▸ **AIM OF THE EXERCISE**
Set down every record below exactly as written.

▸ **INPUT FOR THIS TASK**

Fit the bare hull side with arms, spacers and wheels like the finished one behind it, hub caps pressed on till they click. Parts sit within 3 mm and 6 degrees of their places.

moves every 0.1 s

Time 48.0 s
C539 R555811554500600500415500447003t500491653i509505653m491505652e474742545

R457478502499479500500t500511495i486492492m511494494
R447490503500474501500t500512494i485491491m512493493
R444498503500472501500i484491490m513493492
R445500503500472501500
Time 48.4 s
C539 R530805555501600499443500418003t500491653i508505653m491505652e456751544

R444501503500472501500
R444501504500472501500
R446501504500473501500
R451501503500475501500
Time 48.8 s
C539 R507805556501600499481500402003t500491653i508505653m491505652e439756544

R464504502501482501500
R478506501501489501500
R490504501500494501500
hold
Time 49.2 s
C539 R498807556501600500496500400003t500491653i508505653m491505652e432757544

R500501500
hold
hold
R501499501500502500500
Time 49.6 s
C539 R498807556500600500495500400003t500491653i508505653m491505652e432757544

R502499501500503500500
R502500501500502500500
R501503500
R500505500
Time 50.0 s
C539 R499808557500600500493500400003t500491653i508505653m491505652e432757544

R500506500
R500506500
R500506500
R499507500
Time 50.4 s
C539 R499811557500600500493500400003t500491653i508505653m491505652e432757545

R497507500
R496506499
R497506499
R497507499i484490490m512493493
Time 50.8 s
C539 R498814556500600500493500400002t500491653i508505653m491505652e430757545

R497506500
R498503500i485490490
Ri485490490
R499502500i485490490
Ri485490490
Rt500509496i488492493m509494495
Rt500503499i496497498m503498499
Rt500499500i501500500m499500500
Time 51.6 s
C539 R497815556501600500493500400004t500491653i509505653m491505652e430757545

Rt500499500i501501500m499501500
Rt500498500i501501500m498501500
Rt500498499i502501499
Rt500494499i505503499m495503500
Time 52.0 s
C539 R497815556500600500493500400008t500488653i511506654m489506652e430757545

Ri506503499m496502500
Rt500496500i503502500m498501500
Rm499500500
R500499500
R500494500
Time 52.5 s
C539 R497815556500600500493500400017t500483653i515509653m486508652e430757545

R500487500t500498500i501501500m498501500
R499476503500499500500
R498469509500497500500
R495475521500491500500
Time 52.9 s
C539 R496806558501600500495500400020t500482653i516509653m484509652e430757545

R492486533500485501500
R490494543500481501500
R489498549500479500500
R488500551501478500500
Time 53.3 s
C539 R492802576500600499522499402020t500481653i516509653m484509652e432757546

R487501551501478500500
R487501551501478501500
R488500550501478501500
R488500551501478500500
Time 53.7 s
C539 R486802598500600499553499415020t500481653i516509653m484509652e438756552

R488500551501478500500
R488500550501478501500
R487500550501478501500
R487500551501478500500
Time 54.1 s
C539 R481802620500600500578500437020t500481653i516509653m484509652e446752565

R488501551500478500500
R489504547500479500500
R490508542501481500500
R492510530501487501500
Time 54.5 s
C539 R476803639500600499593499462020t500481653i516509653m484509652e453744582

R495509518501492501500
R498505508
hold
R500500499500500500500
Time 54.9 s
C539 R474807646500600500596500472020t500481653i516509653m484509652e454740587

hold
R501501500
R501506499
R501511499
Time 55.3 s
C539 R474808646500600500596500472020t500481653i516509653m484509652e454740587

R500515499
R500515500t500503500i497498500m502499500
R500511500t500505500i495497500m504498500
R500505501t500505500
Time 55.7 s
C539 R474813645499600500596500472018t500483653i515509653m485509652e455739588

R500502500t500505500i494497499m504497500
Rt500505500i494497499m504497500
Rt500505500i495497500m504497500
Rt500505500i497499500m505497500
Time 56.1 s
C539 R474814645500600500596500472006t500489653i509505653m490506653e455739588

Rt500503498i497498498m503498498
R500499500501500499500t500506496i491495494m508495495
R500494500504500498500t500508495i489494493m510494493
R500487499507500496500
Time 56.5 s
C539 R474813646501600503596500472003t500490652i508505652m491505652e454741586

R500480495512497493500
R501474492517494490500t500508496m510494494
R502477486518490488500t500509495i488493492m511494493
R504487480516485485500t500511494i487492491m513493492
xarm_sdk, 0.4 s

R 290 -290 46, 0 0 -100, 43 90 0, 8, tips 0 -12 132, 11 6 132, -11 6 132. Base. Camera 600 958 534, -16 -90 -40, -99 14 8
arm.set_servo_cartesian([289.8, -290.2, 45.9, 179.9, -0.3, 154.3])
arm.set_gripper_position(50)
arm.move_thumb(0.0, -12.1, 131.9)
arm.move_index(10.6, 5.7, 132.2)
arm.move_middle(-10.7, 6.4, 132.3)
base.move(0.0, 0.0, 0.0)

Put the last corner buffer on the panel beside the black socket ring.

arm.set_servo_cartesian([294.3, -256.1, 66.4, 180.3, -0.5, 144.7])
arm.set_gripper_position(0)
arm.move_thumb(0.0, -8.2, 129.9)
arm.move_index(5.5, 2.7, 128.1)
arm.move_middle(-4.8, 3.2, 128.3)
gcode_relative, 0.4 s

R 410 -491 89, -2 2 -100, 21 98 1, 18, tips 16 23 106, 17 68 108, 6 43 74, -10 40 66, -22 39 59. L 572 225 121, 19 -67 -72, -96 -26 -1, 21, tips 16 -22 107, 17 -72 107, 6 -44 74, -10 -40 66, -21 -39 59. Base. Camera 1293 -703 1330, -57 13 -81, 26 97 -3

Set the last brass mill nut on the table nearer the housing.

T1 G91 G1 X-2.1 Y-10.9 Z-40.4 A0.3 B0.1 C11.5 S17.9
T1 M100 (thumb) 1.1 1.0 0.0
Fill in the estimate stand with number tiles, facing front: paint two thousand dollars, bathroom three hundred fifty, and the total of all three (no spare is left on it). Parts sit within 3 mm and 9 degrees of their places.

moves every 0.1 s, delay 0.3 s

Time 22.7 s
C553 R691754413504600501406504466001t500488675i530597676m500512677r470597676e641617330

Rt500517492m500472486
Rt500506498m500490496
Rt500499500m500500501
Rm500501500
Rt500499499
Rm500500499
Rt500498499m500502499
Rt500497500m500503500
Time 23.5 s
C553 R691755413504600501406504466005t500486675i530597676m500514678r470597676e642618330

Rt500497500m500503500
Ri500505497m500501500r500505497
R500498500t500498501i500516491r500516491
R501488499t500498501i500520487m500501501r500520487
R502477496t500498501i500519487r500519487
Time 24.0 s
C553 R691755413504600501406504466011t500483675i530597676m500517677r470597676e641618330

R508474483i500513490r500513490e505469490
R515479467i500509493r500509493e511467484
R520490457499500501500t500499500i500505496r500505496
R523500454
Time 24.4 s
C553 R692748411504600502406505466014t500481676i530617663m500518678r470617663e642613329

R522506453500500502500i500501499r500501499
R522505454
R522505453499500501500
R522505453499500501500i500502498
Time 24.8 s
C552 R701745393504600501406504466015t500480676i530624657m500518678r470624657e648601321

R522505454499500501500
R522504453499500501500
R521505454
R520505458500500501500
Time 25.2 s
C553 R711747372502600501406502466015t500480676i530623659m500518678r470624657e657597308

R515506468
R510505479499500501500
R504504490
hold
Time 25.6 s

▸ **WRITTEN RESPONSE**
Fit the bare hull side with arms, spacers and wheels like the finished one behind it, hub caps pressed on till they click. Parts sit within 3 mm and 6 degrees of their places.

moves every 0.1 s

Time 48.0 s
C539 R555811554500600500415500447003t500491653i509505653m491505652e474742545

R457478502499479500500t500511495i486492492m511494494
R447490503500474501500t500512494i485491491m512493493
R444498503500472501500i484491490m513493492
R445500503500472501500
Time 48.4 s
C539 R530805555501600499443500418003t500491653i508505653m491505652e456751544

R444501503500472501500
R444501504500472501500
R446501504500473501500
R451501503500475501500
Time 48.8 s
C539 R507805556501600499481500402003t500491653i508505653m491505652e439756544

R464504502501482501500
R478506501501489501500
R490504501500494501500
hold
Time 49.2 s
C539 R498807556501600500496500400003t500491653i508505653m491505652e432757544

R500501500
hold
hold
R501499501500502500500
Time 49.6 s
C539 R498807556500600500495500400003t500491653i508505653m491505652e432757544

R502499501500503500500
R502500501500502500500
R501503500
R500505500
Time 50.0 s
C539 R499808557500600500493500400003t500491653i508505653m491505652e432757544

R500506500
R500506500
R500506500
R499507500
Time 50.4 s
C539 R499811557500600500493500400003t500491653i508505653m491505652e432757545

R497507500
R496506499
R497506499
R497507499i484490490m512493493
Time 50.8 s
C539 R498814556500600500493500400002t500491653i508505653m491505652e430757545

R497506500
R498503500i485490490
Ri485490490
R499502500i485490490
Ri485490490
Rt500509496i488492493m509494495
Rt500503499i496497498m503498499
Rt500499500i501500500m499500500
Time 51.6 s
C539 R497815556501600500493500400004t500491653i509505653m491505652e430757545

Rt500499500i501501500m499501500
Rt500498500i501501500m498501500
Rt500498499i502501499
Rt500494499i505503499m495503500
Time 52.0 s
C539 R497815556500600500493500400008t500488653i511506654m489506652e430757545

Ri506503499m496502500
Rt500496500i503502500m498501500
Rm499500500
R500499500
R500494500
Time 52.5 s
C539 R497815556500600500493500400017t500483653i515509653m486508652e430757545

R500487500t500498500i501501500m498501500
R499476503500499500500
R498469509500497500500
R495475521500491500500
Time 52.9 s
C539 R496806558501600500495500400020t500482653i516509653m484509652e430757545

R492486533500485501500
R490494543500481501500
R489498549500479500500
R488500551501478500500
Time 53.3 s
C539 R492802576500600499522499402020t500481653i516509653m484509652e432757546

R487501551501478500500
R487501551501478501500
R488500550501478501500
R488500551501478500500
Time 53.7 s
C539 R486802598500600499553499415020t500481653i516509653m484509652e438756552

R488500551501478500500
R488500550501478501500
R487500550501478501500
R487500551501478500500
Time 54.1 s
C539 R481802620500600500578500437020t500481653i516509653m484509652e446752565

R488501551500478500500
R489504547500479500500
R490508542501481500500
R492510530501487501500
Time 54.5 s
C539 R476803639500600499593499462020t500481653i516509653m484509652e453744582

R495509518501492501500
R498505508
hold
R500500499500500500500
Time 54.9 s
C539 R474807646500600500596500472020t500481653i516509653m484509652e454740587

hold
R501501500
R501506499
R501511499
Time 55.3 s
C539 R474808646500600500596500472020t500481653i516509653m484509652e454740587

R500515499
R500515500t500503500i497498500m502499500
R500511500t500505500i495497500m504498500
R500505501t500505500
Time 55.7 s
C539 R474813645499600500596500472018t500483653i515509653m485509652e455739588

R500502500t500505500i494497499m504497500
Rt500505500i494497499m504497500
Rt500505500i495497500m504497500
Rt500505500i497499500m505497500
Time 56.1 s
C539 R474814645500600500596500472006t500489653i509505653m490506653e455739588

Rt500503498i497498498m503498498
R500499500501500499500t500506496i491495494m508495495
R500494500504500498500t500508495i489494493m510494493
R500487499507500496500
Time 56.5 s
C539 R474813646501600503596500472003t500490652i508505652m491505652e454741586

R500480495512497493500
R501474492517494490500t500508496m510494494
R502477486518490488500t500509495i488493492m511494493
R504487480516485485500t500511494i487492491m513493492
xarm_sdk, 0.4 s

R 290 -290 46, 0 0 -100, 43 90 0, 8, tips 0 -12 132, 11 6 132, -11 6 132. Base. Camera 600 958 534, -16 -90 -40, -99 14 8
arm.set_servo_cartesian([289.8, -290.2, 45.9, 179.9, -0.3, 154.3])
arm.set_gripper_position(50)
arm.move_thumb(0.0, -12.1, 131.9)
arm.move_index(10.6, 5.7, 132.2)
arm.move_middle(-10.7, 6.4, 132.3)
base.move(0.0, 0.0, 0.0)

Put the last corner buffer on the panel beside the black socket ring.

arm.set_servo_cartesian([294.3, -256.1, 66.4, 180.3, -0.5, 144.7])
arm.set_gripper_position(0)
arm.move_thumb(0.0, -8.2, 129.9)
arm.move_index(5.5, 2.7, 128.1)
arm.move_middle(-4.8, 3.2, 128.3)
gcode_relative, 0.4 s

R 410 -491 89, -2 2 -100, 21 98 1, 18, tips 16 23 106, 17 68 108, 6 43 74, -10 40 66, -22 39 59. L 572 225 121, 19 -67 -72, -96 -26 -1, 21, tips 16 -22 107, 17 -72 107, 6 -44 74, -10 -40 66, -21 -39 59. Base. Camera 1293 -703 1330, -57 13 -81, 26 97 -3

Set the last brass mill nut on the table nearer the housing.

T1 G91 G1 X-2.1 Y-10.9 Z-40.4 A0.3 B0.1 C11.5 S17.9
T1 M100 (thumb) 1.1 1.0 0.0
Fill in the estimate stand with number tiles, facing front: paint two thousand dollars, bathroom three hundred fifty, and the total of all three (no spare is left on it). Parts sit within 3 mm and 9 degrees of their places.

moves every 0.1 s, delay 0.3 s

Time 22.7 s
C553 R691754413504600501406504466001t500488675i530597676m500512677r470597676e641617330

Rt500517492m500472486
Rt500506498m500490496
Rt500499500m500500501
Rm500501500
Rt500499499
Rm500500499
Rt500498499m500502499
Rt500497500m500503500
Time 23.5 s
C553 R691755413504600501406504466005t500486675i530597676m500514678r470597676e642618330

Rt500497500m500503500
Ri500505497m500501500r500505497
R500498500t500498501i500516491r500516491
R501488499t500498501i500520487m500501501r500520487
R502477496t500498501i500519487r500519487
Time 24.0 s
C553 R691755413504600501406504466011t500483675i530597676m500517677r470597676e641618330

R508474483i500513490r500513490e505469490
R515479467i500509493r500509493e511467484
R520490457499500501500t500499500i500505496r500505496
R523500454
Time 24.4 s
C553 R692748411504600502406505466014t500481676i530617663m500518678r470617663e642613329

R522506453500500502500i500501499r500501499
R522505454
R522505453499500501500
R522505453499500501500i500502498
Time 24.8 s
C552 R701745393504600501406504466015t500480676i530624657m500518678r470624657e648601321

R522505454499500501500
R522504453499500501500
R521505454
R520505458500500501500
Time 25.2 s
C553 R711747372502600501406502466015t500480676i530623659m500518678r470624657e657597308

R515506468
R510505479499500501500
R504504490
hold
Time 25.6 s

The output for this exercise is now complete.